The appropriate mass to use would be $\sim 1.4M_{\odot}$ (it is actually a touch lower - the real "Chandrasekhar mass" at which instability sets in is determined by GR collapse; or by inverse beta decay; or by the onset of pyconuclear reactions, all of which take place at $\rho \sim 3 \times 10^{13}$ kg/m$^3$ when the white dwarf has a mass of about 1.37-1.38$M_{\odot}$).
If the star is entirely $^{12}$C, then this means $1.40 \times 10^{56}$ carbon nuclei, containing $1.68\times 10^{57}$ baryons. To conserve the baryon number, the number of $^{56}$Ni nuclei produced is smaller by a factor of 12/56.
The mass of each carbon nucleus (by definition) is $12m_u$, where $m_u$ is the atomic mass unit. The mass of each nickel nucleus is $55.94m_u$.
Thus the change in mass converting all the carbon into nickel is
$$ \Delta M \simeq 1.40\times10^{56}\times 12m_u - 1.40\times10^{56}\times (12/56)*55.94m_u$$
$$\Delta M \simeq 1.8\times 10^{54} m_u = 3.0\times10^{27}\ {\rm kg}$$
Converting this to energy gives $2.7\times 10^{44}$J, which is indeed roughly the energy involved in a type Ia supernova. This is what is responsible for "exploding" the star, since with an initial radius of $\sim 1000$ km, it has a gravitational binding energy, $\sim -3GM^2/5R = -3\times 10^{44}$ J.

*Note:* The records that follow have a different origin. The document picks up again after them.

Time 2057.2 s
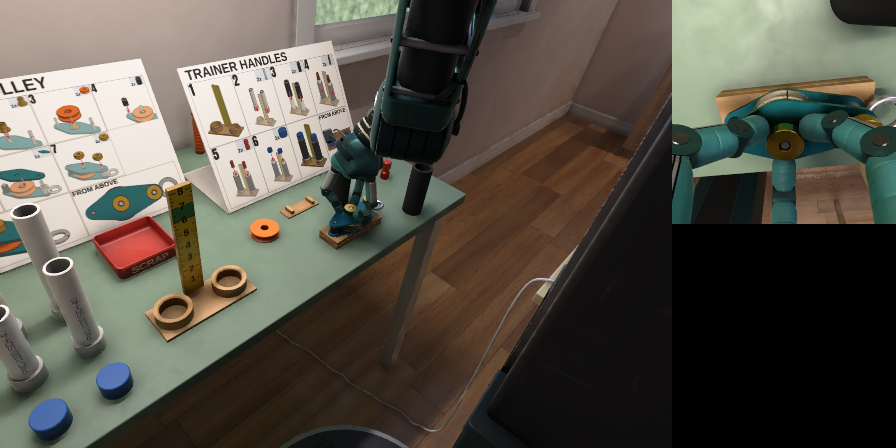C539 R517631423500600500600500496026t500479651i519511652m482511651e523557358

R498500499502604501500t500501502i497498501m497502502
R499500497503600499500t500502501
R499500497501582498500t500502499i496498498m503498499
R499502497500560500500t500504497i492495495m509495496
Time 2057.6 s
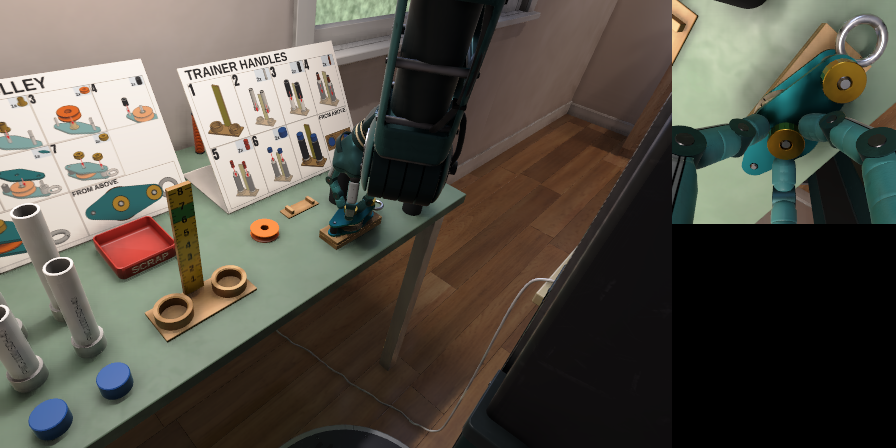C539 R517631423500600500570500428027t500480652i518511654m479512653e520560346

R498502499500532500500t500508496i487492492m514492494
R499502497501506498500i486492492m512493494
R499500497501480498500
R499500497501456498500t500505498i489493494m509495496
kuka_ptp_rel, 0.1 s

A slightly less back of the envelope calculation would include the internal energy of the relativistic electrons, which shrinks the magnitude of the binding energy considerably (it would be exactly zero for a star entirely governed by ideal ultra-relativistic degeneracy pressure and halved for non-relativistic degeneracy pressure), so that a large fraction of the energy released can actually go into photons, neutrinos and the kinetic energy of the ejecta.
Best Answer
The gravitational binding energy is the sum of the gravitational potential energy, $\Omega$, and the total internal kinetic energy, $U$.

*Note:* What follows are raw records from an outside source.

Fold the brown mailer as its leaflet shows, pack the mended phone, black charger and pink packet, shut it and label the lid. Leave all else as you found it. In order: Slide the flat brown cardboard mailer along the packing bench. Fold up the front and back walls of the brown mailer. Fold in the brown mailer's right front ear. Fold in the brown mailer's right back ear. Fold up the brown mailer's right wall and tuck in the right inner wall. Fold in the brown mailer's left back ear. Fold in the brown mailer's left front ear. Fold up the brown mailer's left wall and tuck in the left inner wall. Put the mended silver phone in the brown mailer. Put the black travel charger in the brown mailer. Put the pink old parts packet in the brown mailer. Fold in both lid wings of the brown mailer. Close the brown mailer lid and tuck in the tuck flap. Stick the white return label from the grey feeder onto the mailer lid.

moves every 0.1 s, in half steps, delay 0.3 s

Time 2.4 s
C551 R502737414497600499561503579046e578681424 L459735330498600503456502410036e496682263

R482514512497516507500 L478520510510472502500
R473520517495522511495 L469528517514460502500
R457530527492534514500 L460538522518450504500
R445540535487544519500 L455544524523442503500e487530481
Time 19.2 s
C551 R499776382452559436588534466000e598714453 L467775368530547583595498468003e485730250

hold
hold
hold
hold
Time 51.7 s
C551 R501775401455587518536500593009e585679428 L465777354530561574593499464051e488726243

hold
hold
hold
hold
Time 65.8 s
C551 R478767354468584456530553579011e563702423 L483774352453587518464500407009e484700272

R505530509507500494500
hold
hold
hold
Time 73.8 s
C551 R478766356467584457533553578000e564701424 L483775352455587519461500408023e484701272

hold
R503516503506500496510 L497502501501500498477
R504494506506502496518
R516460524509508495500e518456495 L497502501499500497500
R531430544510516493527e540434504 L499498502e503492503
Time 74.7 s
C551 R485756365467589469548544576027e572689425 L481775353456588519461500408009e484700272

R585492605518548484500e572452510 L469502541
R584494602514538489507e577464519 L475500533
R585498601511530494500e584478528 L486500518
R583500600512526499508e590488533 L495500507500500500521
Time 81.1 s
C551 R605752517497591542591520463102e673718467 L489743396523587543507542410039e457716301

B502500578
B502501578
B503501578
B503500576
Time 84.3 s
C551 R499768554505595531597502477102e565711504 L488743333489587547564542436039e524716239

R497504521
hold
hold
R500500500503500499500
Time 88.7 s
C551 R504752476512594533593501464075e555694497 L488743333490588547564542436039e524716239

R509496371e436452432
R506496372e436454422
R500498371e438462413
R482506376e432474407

If you calculate $\Omega + U$ for a star governed solely by ideal ultra-relativistic electron degeneracy pressure, the net binding energy is zero. This corresponds to the "traditional" Chandrasekhar limit for infinite density and zero radius, which occurs at a mass of $1.44 M_{\odot}$ for a carbon or oxygen white dwarf.
In truth, this situation does not occur in nature. There are a number of small corrections to the equation of state - e.g. electrostatic interactions, but more importantly there are at least two reasons why the white dwarf would become unstable at a mass lower than the canonical Chandrasekhar mass and at finite radius. (i) Neutronisation (aka electron capture) may occur, leading to the removal of degenerate electrons and instability; (ii) If one uses the appropriate Tolman-Oppenheimer-Volkhoff (TOV) general relativistic expression for hydrostatic equilibrium, then the WD becomes unstable (for a carbon WD) at around $1.397M_{\odot}$ and at a small, but finite radius of about 1000 km (see Mathew & Nandy 2017 ).

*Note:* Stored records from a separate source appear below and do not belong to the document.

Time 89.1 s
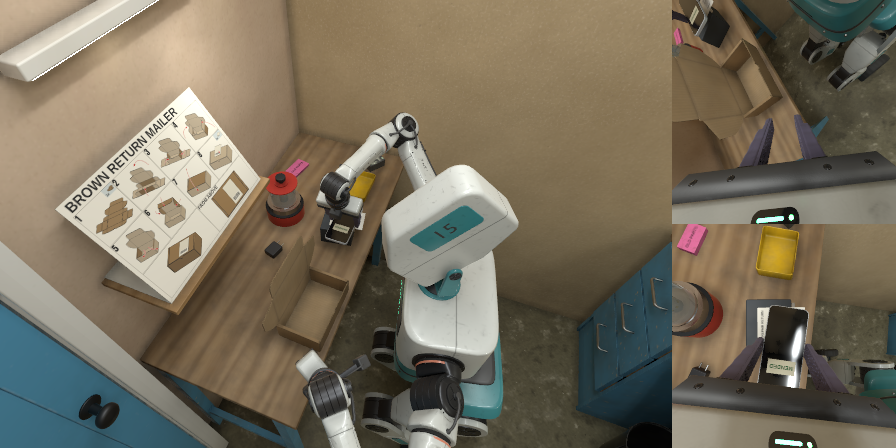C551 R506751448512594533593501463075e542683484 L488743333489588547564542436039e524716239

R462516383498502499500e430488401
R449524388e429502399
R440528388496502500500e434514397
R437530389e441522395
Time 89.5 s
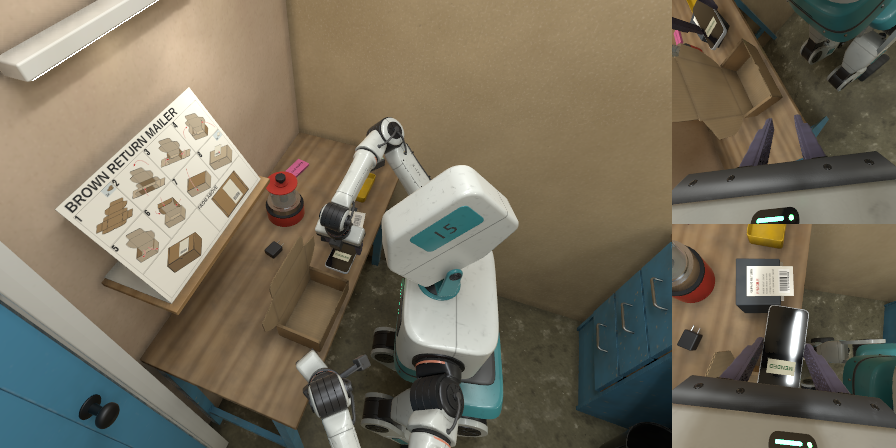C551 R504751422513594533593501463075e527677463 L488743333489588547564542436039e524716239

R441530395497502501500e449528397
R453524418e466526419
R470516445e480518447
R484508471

An approximation of $\Omega \sim -1.5GM^2/R$ (which is valid for a gas governed by relativistic degeneracy pressure - i.e.for a $n=3$ polytrope, http://www.astro.princeton.edu/~gk/A403/polytrop.pdf) gives $\Omega= -6\times 10^{44}$ J.
It is somewhat harder to calculate $U$ on the back of an envelope - you really need to integrate a numerical model in spherical shells, solving the TOV hydrostatic equilibrium equation in GR. However, here goes. Let's get an estimate by using the energy density of gas at the average density of the WD ($6.6\times10^{11}$ kg/m$^3$).
For a carbon gas at this density, the Fermi momentum is $p_F=1.9\times10^{-21}$ kg m/s and the relativity parameter, $p_F/m_e c \simeq 7$. Then, approximating this as ultra-relativistic, the average kinetic energy per electron is $(3/4)p_{F}c$ and the kinetic energy density $u=8.4\times10^{25}$ kg/m$^3$. Multiplying by the stellar volume gives $U=3.5\times10^{44}$ J.
Hence binding energy $\Omega + U = -2.5\times10^{44}$ J.
This is five times the $-5\times 10^{43}$ J quoted in the references you dug out. This could easily be due to my crude approximations in the calculations of $\Omega$ and $U$ (subtracting one big, uncertain number from another), but I also note that in your references they talk about a central density of $2\times10^{12}$ kg/m$^3$, whereas the central density of a WD at the GR Chandrasekhar limit is actually $2.35\times10^{13}$ kg/m$^3$. So I guess their WD is also factor of 2-3 bigger and so their GPE is a factor of 2-3 smaller because of this.
I am puzzled by where this central density comes from (if indeed that's what it is) and would appreciate any comments on this (rather than a downvote).
Footnote:
The OP raises the question of rotation. This might change things. Boshkayev et al. (2013) finds a GR Chandrasekhar limit of 1.386$M_{\odot}$ for non-rotating WDs and a central density of $2.12\times10^{13}$ kg/m$^3$ (consistent with what I use above). The rotating models (shown in Fig.2) show that a WD with 1.38$M_{\odot}$ and central density of 2-3$\times10^{12}$ kg/m$^3$ is possible, but these should be stable - the Chandrasekhar limit is increased by rotation and occurs at lower central densities in these cases, but always I think $\geq 7\times10^{12}$ kg/m$^3$.
Further footnote
After correspondence with one of the authors of the original SN Type 1A progenitor papers, it turns out they are using WD structures that do not use GR in the calculation. Hence the lower central densities at a given mass.